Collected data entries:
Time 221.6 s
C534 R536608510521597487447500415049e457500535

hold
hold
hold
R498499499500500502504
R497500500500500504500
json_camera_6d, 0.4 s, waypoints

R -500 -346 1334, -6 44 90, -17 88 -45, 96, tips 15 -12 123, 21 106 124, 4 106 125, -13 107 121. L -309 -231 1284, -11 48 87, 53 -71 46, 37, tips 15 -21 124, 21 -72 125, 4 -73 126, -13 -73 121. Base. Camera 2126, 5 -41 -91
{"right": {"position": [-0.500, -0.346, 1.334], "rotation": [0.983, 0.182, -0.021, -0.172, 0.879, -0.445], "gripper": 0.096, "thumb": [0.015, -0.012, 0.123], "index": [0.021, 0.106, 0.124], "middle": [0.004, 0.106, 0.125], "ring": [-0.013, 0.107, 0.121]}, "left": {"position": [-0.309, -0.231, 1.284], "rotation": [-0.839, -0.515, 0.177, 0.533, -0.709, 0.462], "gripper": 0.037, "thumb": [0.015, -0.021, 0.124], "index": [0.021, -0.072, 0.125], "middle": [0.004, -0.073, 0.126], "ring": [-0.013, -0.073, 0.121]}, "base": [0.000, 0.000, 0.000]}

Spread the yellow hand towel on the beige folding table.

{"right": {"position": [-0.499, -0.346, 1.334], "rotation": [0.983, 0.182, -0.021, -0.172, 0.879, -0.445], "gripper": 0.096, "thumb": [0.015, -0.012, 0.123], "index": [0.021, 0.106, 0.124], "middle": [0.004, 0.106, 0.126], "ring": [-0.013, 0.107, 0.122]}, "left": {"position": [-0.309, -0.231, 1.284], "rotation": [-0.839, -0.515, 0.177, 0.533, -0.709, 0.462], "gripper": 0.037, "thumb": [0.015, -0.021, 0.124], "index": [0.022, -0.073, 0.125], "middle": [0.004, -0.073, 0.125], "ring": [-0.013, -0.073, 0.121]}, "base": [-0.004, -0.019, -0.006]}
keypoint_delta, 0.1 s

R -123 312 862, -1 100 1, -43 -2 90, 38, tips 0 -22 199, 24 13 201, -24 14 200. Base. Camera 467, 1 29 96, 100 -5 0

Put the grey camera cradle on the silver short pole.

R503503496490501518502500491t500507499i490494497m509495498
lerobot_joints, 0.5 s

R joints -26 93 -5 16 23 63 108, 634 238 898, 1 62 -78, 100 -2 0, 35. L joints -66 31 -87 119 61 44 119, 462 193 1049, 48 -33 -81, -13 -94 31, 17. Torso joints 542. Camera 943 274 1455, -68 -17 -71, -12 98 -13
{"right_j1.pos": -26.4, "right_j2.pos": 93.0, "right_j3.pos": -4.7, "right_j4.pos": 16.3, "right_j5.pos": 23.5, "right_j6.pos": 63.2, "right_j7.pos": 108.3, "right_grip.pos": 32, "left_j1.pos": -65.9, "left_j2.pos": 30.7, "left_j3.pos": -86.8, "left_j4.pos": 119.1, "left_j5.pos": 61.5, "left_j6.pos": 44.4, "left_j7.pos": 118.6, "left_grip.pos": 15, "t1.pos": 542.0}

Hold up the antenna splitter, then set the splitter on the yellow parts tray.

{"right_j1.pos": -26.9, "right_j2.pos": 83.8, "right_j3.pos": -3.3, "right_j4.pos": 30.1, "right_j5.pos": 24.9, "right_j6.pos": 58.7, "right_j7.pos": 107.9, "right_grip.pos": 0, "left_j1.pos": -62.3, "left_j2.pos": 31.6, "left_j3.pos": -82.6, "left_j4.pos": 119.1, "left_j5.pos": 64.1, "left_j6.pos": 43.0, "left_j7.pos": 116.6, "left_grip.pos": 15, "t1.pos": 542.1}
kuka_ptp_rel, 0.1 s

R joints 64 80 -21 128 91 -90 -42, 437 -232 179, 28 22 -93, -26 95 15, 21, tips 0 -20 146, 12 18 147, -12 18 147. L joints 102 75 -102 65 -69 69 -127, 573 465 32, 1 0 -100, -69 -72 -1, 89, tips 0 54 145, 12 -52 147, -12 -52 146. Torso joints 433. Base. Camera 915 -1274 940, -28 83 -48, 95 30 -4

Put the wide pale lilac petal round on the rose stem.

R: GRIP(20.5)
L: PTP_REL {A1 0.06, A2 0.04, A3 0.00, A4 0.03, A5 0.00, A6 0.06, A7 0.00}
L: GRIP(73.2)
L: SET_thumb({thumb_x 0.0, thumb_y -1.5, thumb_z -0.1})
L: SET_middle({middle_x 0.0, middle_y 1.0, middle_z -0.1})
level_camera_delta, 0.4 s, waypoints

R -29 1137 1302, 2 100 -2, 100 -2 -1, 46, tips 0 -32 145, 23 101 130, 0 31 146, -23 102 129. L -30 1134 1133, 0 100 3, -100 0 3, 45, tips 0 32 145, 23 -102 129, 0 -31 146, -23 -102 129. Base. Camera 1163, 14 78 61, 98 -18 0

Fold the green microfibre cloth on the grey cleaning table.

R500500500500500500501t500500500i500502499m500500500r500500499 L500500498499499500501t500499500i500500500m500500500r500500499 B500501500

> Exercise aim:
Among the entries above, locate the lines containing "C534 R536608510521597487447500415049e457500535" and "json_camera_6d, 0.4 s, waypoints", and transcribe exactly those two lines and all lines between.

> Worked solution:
C534 R536608510521597487447500415049e457500535

hold
hold
hold
R498499499500500502504
R497500500500500504500
json_camera_6d, 0.4 s, waypoints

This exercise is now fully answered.